## Abstract

The so-called store-and-transfer WDM network (STWN) can store data in source storage and provision lightpaths at an optimal time when wavelengths are clear of conflicts. Consequently, blocking of requests can be reduced and resource utilization of the network can be improved. In this work, we investigate dimensioning of STWN and propose a two-step method to jointly determine the number of wavelengths and storage size required to satisfy the demand, which is given as a load matrix with a deadline, blocking rate, and wavelength utilization.

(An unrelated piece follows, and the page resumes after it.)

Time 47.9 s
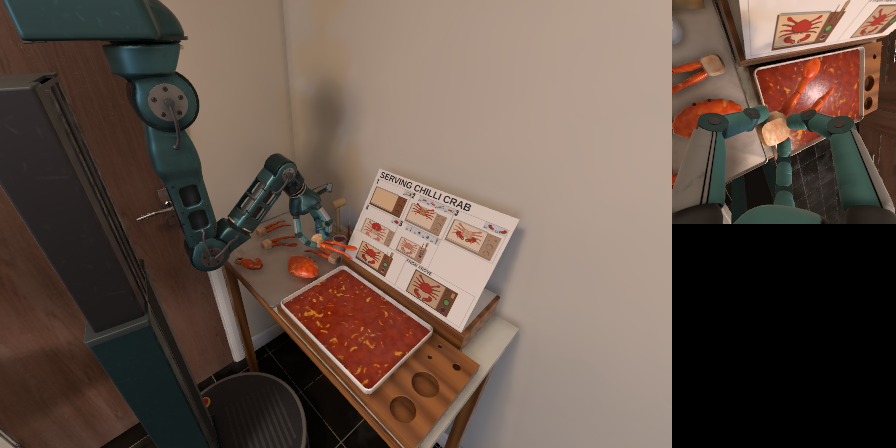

The method models the STWN as a TDM network and first obtains the required storage size by maximizing the number of fixed time slots in each period, then calculates the required number of wavelengths with the number of time slots. Numerical results show the following: high load between far apart source and destination nodes has significant impact on the required wavelengths and storage. For instance, in a 24-node topology, 20% more wavelengths and storage may be required to satisfy a biased load matrix than a randomly generated one. When calculating the required number of wavelengths, our method outperforms traditional routing and wavelength assignment (RWA), because the TDM-based model supports fractional load. In the 24-node topology, 18% more wavelengths may be required by RWA than by our method. By installing a moderate amount of storage, wavelength utilization can be effectively improved. With number of wavelengths and storage size equaling 29 and 274, in the 24-node topology, utilization can reach 0.9. We also find wavelength is equivalent with storage regarding capacity of a STWN. For instance, with number of wavelengths and storage size equaling 114 and 131, in the 24-node topology, the blocking rate is the same as with number of wavelengths and storage size equaling 29 and 270.